Re: [PATCH v4 00/30] Live Update Orchestrator

From: Jason Gunthorpe

Date: Fri Oct 10 2025 - 11:01:39 EST


On Thu, Oct 09, 2025 at 07:50:12PM -0400, Pasha Tatashin wrote:
> > This can look something like:
> >
> > hugetlb_luo_preserve_folio(folio, ...);
> >
> > Nice and simple.
> >
> > Compare this with the new proposed API:
> >
> > liveupdate_fh_global_state_get(h, &hugetlb_data);
> > // This will have update serialized state now.
> > hugetlb_luo_preserve_folio(hugetlb_data, folio, ...);
> > liveupdate_fh_global_state_put(h);
> >
> > We do the same thing but in a very complicated way.
> >
> > - When the system-wide preserve happens, the hugetlb subsystem gets a
> > callback to serialize. It converts its runtime global state to
> > serialized state since now it knows no more FDs will be added.
> >
> > With the new API, this doesn't need to be done since each FD prepare
> > already updates serialized state.
> >
> > - If there are no hugetlb FDs, then the hugetlb subsystem doesn't put
> > anything in LUO. This is same as new API.
> >
> > - If some hugetlb FDs are not restored after liveupdate and the finish
> > event is triggered, the subsystem gets its finish() handler called and
> > it can free things up.
> >
> > I don't get how that would work with the new API.
>
> The new API isn't more complicated; It codifies the common pattern of
> "create on first use, destroy on last use" into a reusable helper,
> saving each file handler from having to reinvent the same reference
> counting and locking scheme.

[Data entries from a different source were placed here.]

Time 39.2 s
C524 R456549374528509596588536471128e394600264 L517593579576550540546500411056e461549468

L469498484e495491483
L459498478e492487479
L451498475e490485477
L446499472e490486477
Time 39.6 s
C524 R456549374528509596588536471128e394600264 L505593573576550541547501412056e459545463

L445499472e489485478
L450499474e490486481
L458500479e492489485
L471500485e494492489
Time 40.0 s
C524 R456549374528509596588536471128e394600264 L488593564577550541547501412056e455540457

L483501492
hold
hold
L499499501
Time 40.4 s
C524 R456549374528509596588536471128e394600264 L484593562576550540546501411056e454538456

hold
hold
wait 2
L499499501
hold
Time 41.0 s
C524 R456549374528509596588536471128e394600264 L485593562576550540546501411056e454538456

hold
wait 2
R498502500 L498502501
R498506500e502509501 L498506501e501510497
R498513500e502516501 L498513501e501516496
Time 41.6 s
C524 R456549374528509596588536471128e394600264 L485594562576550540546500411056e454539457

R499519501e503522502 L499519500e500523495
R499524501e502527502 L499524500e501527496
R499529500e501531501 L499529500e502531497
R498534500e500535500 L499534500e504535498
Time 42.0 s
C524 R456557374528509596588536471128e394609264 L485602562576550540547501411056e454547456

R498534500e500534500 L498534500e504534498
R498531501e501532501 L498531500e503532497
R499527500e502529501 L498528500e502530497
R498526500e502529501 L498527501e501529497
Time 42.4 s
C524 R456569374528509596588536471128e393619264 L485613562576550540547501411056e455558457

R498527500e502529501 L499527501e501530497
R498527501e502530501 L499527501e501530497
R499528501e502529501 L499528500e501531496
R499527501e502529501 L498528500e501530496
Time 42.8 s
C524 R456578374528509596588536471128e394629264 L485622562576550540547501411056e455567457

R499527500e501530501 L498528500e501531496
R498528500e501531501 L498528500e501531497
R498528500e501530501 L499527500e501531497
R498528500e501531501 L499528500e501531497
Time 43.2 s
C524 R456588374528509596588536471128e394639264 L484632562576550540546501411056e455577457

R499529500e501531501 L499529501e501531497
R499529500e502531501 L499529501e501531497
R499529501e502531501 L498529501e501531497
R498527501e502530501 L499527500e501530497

But, as you point out, subsystems provide
> more control, specifically they handle full creation/free instead of
> relying on file-handlers for that.

I'd say hugetlb *should* be doing the more complicated thing. We
should not have global static data for luo floating around the kernel,
this is too easily abused in bad ways.

The above "complicated" sequence forces the caller to have a fd
session handle, and "hides" the global state inside luo so the
subsystem can't just randomly reach into it whenever it likes.

This is a deliberate and violent way to force clean coding practices
and good layering.

Not sure why hugetlb pools would need another xarray??

1) Use a vmalloc and store a list of the PFNs in the pool. Pool becomes
frozen, can't add/remove PFNs.
2) Require the users of hugetlb memory, like memfd, to
preserve/restore the folios they are using (using their hugetlb order)
3) Just before kexec run over the PFN list and mark a bit if the folio
was preserved by KHO or not. Make sure everything gets KHO
preserved.

Restore puts the PFNs that were not preserved directly in the free
pool, the end user of the folio like the memfd restores and eventually
normally frees the other folios.

It is simple and fits nicely into the infrastructure here, where the
first time you trigger a global state it does the pfn list and
freezing, and the lifecycle and locking for this operation is directly
managed by luo.

The memfd, when it knows it has hugetlb folios inside it, would
trigger this.

Jason